Sateesh Yele | Microsoft SQL Server Support
I would like to share information about an interesting Replication issue I recently worked. Customer was getting unusual error messages during synchronization.
Merge agent is failing with the following error message when validating large tables with checksum.
The merge process was unable to perform data validation on article ‘ tablename’’. Check for SQL Server errors in the Windows application event log or retry at a later time. (Source: MSSQL_REPL, Error number: MSSQL_REPL-2147200953)
Get help: http://help/MSSQL_REPL-2147200953
Error converting data type varchar to numeric. (Source: MSSQLServer, Error number: 8114)
Get help: http://help/8114
When validating articles in Merge replication, the Merge agent will execute sp_table_validation on the subscriber. The logic inside the proc is running the below command.

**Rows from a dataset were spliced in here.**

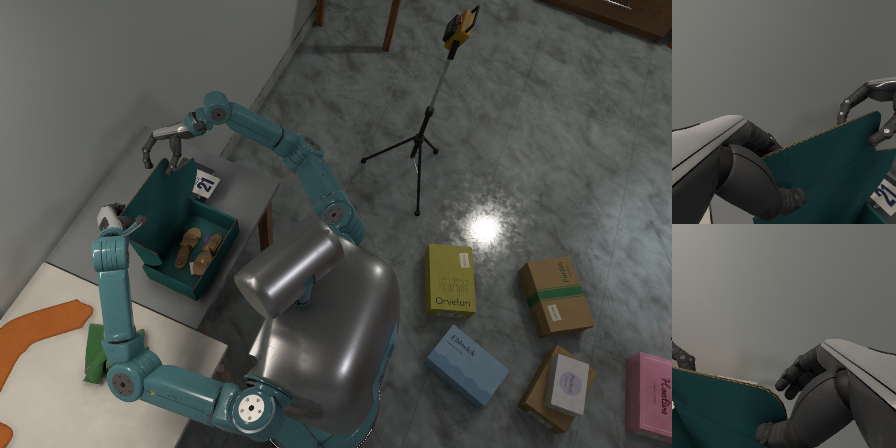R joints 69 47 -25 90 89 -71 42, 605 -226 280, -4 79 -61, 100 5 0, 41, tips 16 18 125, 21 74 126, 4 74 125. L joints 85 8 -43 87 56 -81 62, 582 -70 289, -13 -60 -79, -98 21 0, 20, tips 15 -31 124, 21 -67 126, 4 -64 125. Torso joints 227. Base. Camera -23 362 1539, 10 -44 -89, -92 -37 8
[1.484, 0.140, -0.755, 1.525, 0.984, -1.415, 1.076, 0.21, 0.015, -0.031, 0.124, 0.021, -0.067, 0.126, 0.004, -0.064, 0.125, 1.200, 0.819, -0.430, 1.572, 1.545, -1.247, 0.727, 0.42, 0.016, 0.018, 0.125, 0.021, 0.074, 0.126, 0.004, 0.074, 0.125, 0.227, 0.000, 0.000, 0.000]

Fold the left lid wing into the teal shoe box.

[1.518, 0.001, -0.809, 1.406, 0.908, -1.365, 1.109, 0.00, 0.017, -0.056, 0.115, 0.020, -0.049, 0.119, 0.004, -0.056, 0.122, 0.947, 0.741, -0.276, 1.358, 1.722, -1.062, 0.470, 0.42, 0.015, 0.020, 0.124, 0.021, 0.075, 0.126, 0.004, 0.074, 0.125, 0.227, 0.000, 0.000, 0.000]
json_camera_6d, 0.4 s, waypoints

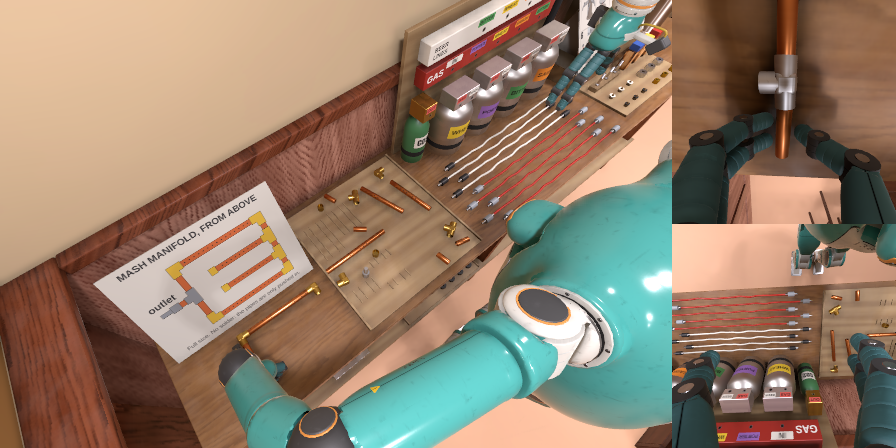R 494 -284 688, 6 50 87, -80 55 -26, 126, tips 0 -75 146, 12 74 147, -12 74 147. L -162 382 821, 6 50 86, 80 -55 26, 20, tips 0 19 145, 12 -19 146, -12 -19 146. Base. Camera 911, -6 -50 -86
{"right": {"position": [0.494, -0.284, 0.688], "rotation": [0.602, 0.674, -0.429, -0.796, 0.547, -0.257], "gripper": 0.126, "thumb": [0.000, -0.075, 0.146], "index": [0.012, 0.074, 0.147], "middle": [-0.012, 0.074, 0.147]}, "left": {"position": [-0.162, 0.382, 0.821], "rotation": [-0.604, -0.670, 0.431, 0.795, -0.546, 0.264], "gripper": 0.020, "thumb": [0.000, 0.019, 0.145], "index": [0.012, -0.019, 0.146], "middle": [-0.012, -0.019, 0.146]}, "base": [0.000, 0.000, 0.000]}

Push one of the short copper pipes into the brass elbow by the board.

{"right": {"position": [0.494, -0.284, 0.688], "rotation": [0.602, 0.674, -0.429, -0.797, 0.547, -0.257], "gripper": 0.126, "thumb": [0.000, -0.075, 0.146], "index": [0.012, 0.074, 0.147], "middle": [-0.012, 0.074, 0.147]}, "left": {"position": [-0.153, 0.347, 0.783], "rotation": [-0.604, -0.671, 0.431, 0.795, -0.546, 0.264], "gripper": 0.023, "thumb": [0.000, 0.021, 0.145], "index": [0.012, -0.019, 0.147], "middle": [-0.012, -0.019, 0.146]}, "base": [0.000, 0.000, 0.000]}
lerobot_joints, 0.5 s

select count_big(*), sum (convert(numeric, binary_checksum(*) ) ) from [dbo].[tablename] WITH (TABLOCK HOLDLOCK)
By default, the query time out for Merge agent is 600 seconds (5 min) and the Merge agent. For large tables, the above command would take a lot of time as we are calculating the checksum of each row in the table and may fail with the above error. If we look at the centralized replmerge.log, we would see the below error message.
Validating article ‘tablename’
The merge process failed to execute a query because the query timed out. If this failure continues, increase the query timeout for the process. When troubleshooting, restart the synchronization with verbose history logging and specify an output file to which to write.
The merge process was unable to perform data validation on article ‘tablename’. Check for SQL Server errors in the Windows application event log or retry at a later time.
The Merge agent will not roll up the timeout error message and would only display “Error converting data type varchar to numeric” message in the replication monitor.
Create a new Merge Agent Profile and increase the “–QueryTimeOut” or add the parameter to the Merge Agent job properties to increase the default time out period then restart the Merge agent.